С первой минуты войны его разрывали два отвратительных чувства. Прежде всего сознание бессмысленности, нелепости этой войны. Каждое донесение, каждая весть обостряли временно затихшую боль. Ссора, супружеская ссора! Козеборская история и скандал с милицией были особенно неприятны! Это тебе не вазы и ковры; разбилась стеклянная пробирка, содержавшая опасные бактерии. Повздорившие супруги, швыряя друг в друга подушки, разинув в крике рты, будут вместе с пылью глотать и бактерии. Существует своеобразный закон семейной ссоры, своеобразный кодекс: даже в момент наибольшей запальчивости не говорят некоторых вещей и не касаются некоторых предметов. Но вот ссора разгорается неудержимо, уже по инерции, и все больше сужается область такого табу.
А второе, быть может более гнетущее, чувство родилось и под влиянием косых взглядов Хасько, вроде недавнего, прощального, с порога, и под влиянием с каждым днем возрастающего числа старост, покинувших свои посты, и под влиянием уменьшающегося с каждым днем количества инструкций, размножаемых на стеклографе для уездов, и, наконец, под влиянием все более громких криков и угроз, которыми надо подкреплять приказы, если хочешь, чтобы их выполнили хотя бы на двадцать, хотя бы на десять процентов.
Как человек, которого хватил удар, Бурда чувствовал, что окончательно теряет способность управлять собственным телом. Уже нельзя пошевелить пальцами ноги. Появился странный холодок в локте. Быть может, завтра страшный недуг скует всю руку. Осталась только боль, боль в бессильных руках и ногах, боль или воспоминание о боли, то или другое, но равно докучливое. И самое оскорбительное — сознание, что нельзя вовремя приостановить развитие болезни, сознание, что ты приказываешь руке сжаться в кулак, а она лежит на подушке, на вид здоровая, даже не побелевшая, но неподвижная. А возле кровати стоят всякие Хасько, ироническим молчанием подтверждая, что болезнь прогрессирует. Они все видят, а тебе по-прежнему кажется, будто ты поднимаешь кулак и бьешь кого-то по морде.
Оба эти чувства теперь скрестились, слились, как две реки. Захлестнутый ими, Бурда некоторое время боролся со слабостью, сидел у стола, беспомощно откинув голову на спинку кресла.
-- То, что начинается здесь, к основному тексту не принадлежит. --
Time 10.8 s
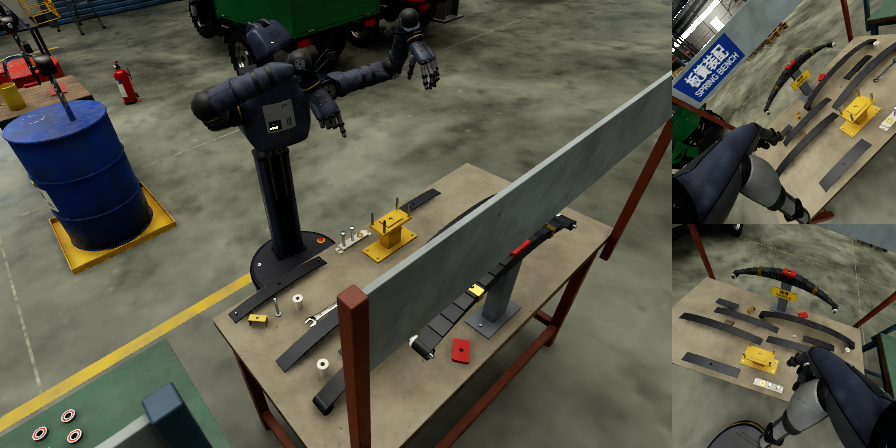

А потом в нем проснулась своего рода проницательность, способность ясно и безжалостно глядеть на вещи и людей.
Он внезапно понял, что страшна не только бессмысленность войны, еще страшнее ее неотвратимость.
Если ссора достигает слишком большого напряжения, то заносчивый, строптивый супруг перестает быть нужным своей прекрасной половине. Какой от него толк, если его мебель, недвижимое имущество разбито вдребезги, а сам он поражен злым недугом, подползающим к сердцу?
Уже давно напрашивался подобный вывод, ну хотя бы из разговоров с дураком Фридебергом. Что же иное, если не открывшаяся ему жестокая правда, заставило Бурду вспомнить о собственном автомобиле, готовиться к путешествию в другие страны в последнюю неделю августа? И теперь его подгоняла не столько сама эта правда, сколько уверенность в том, что медлить больше нельзя, пора, уже пора.